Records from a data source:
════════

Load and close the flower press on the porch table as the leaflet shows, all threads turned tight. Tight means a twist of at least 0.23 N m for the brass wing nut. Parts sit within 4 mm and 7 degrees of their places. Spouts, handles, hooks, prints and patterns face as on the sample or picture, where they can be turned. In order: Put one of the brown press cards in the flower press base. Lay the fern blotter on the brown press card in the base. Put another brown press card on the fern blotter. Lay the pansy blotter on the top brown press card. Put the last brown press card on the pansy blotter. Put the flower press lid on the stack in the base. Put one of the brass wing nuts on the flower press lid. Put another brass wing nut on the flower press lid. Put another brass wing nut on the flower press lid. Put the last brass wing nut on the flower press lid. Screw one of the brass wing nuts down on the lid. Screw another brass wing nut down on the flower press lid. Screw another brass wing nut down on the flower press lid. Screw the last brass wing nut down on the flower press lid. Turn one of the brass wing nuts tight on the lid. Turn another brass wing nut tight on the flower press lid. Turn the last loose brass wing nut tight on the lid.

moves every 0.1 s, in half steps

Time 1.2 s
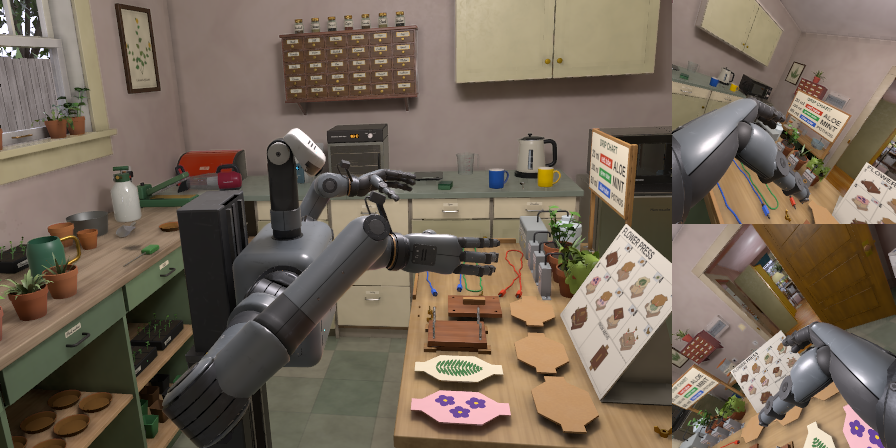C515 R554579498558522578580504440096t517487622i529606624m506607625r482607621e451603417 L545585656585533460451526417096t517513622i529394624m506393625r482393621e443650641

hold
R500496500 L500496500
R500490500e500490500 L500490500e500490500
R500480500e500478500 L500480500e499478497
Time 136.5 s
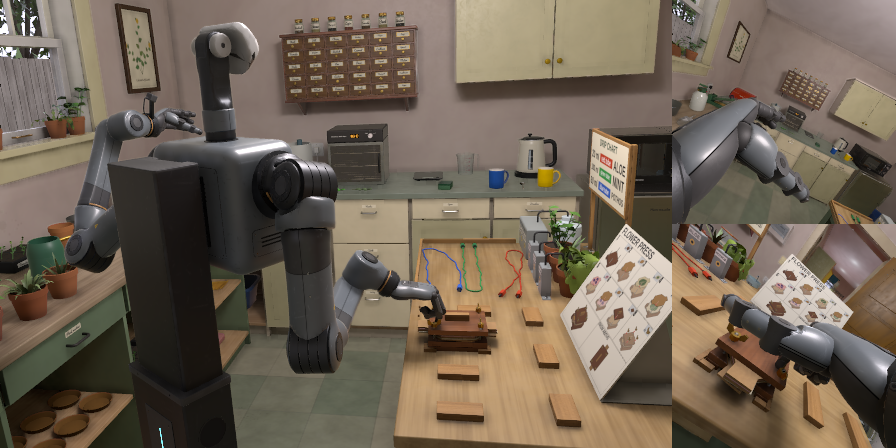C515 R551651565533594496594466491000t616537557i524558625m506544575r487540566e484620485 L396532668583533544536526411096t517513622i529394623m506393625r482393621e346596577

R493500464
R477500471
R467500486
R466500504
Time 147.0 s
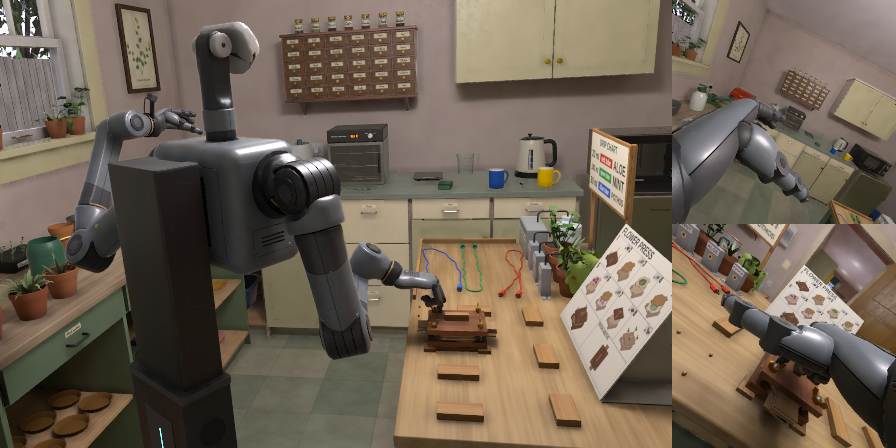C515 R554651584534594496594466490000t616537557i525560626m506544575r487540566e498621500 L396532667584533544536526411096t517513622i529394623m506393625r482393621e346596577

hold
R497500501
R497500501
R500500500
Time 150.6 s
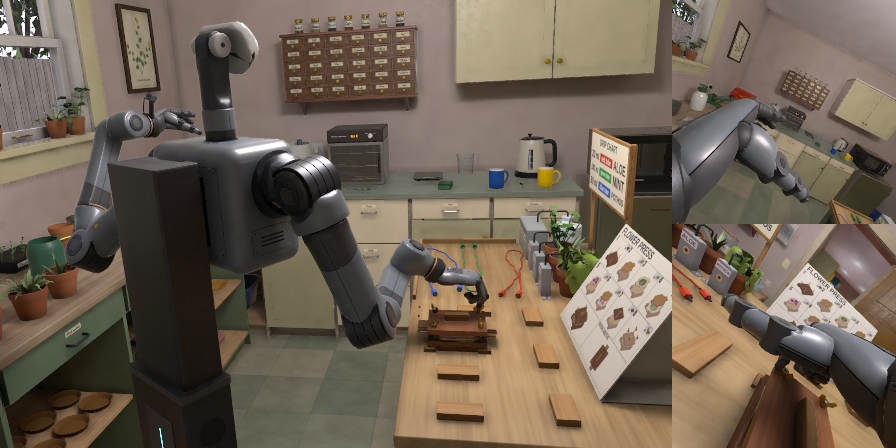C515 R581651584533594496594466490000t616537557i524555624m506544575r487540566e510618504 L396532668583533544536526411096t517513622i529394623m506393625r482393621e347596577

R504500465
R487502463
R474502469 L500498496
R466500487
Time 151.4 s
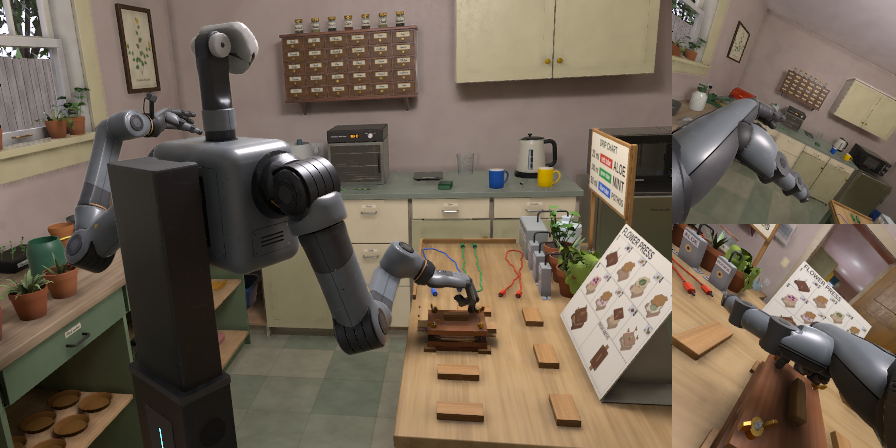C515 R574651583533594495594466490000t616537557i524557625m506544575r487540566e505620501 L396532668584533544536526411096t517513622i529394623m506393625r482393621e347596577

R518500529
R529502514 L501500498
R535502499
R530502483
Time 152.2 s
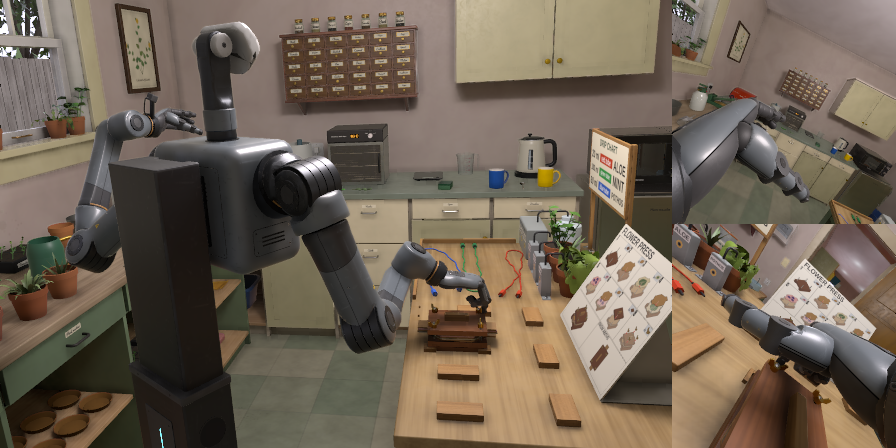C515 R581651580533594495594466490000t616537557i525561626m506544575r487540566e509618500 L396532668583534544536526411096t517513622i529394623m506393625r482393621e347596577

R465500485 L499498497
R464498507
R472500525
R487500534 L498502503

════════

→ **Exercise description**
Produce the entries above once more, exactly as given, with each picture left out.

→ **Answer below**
Load and close the flower press on the porch table as the leaflet shows, all threads turned tight. Tight means a twist of at least 0.23 N m for the brass wing nut. Parts sit within 4 mm and 7 degrees of their places. Spouts, handles, hooks, prints and patterns face as on the sample or picture, where they can be turned. In order: Put one of the brown press cards in the flower press base. Lay the fern blotter on the brown press card in the base. Put another brown press card on the fern blotter. Lay the pansy blotter on the top brown press card. Put the last brown press card on the pansy blotter. Put the flower press lid on the stack in the base. Put one of the brass wing nuts on the flower press lid. Put another brass wing nut on the flower press lid. Put another brass wing nut on the flower press lid. Put the last brass wing nut on the flower press lid. Screw one of the brass wing nuts down on the lid. Screw another brass wing nut down on the flower press lid. Screw another brass wing nut down on the flower press lid. Screw the last brass wing nut down on the flower press lid. Turn one of the brass wing nuts tight on the lid. Turn another brass wing nut tight on the flower press lid. Turn the last loose brass wing nut tight on the lid.

moves every 0.1 s, in half steps

Time 1.2 s
C515 R554579498558522578580504440096t517487622i529606624m506607625r482607621e451603417 L545585656585533460451526417096t517513622i529394624m506393625r482393621e443650641

hold
R500496500 L500496500
R500490500e500490500 L500490500e500490500
R500480500e500478500 L500480500e499478497
Time 136.5 s
C515 R551651565533594496594466491000t616537557i524558625m506544575r487540566e484620485 L396532668583533544536526411096t517513622i529394623m506393625r482393621e346596577

R493500464
R477500471
R467500486
R466500504
Time 147.0 s
C515 R554651584534594496594466490000t616537557i525560626m506544575r487540566e498621500 L396532667584533544536526411096t517513622i529394623m506393625r482393621e346596577

hold
R497500501
R497500501
R500500500
Time 150.6 s
C515 R581651584533594496594466490000t616537557i524555624m506544575r487540566e510618504 L396532668583533544536526411096t517513622i529394623m506393625r482393621e347596577

R504500465
R487502463
R474502469 L500498496
R466500487
Time 151.4 s
C515 R574651583533594495594466490000t616537557i524557625m506544575r487540566e505620501 L396532668584533544536526411096t517513622i529394623m506393625r482393621e347596577

R518500529
R529502514 L501500498
R535502499
R530502483
Time 152.2 s
C515 R581651580533594495594466490000t616537557i525561626m506544575r487540566e509618500 L396532668583534544536526411096t517513622i529394623m506393625r482393621e347596577

R465500485 L499498497
R464498507
R472500525
R487500534 L498502503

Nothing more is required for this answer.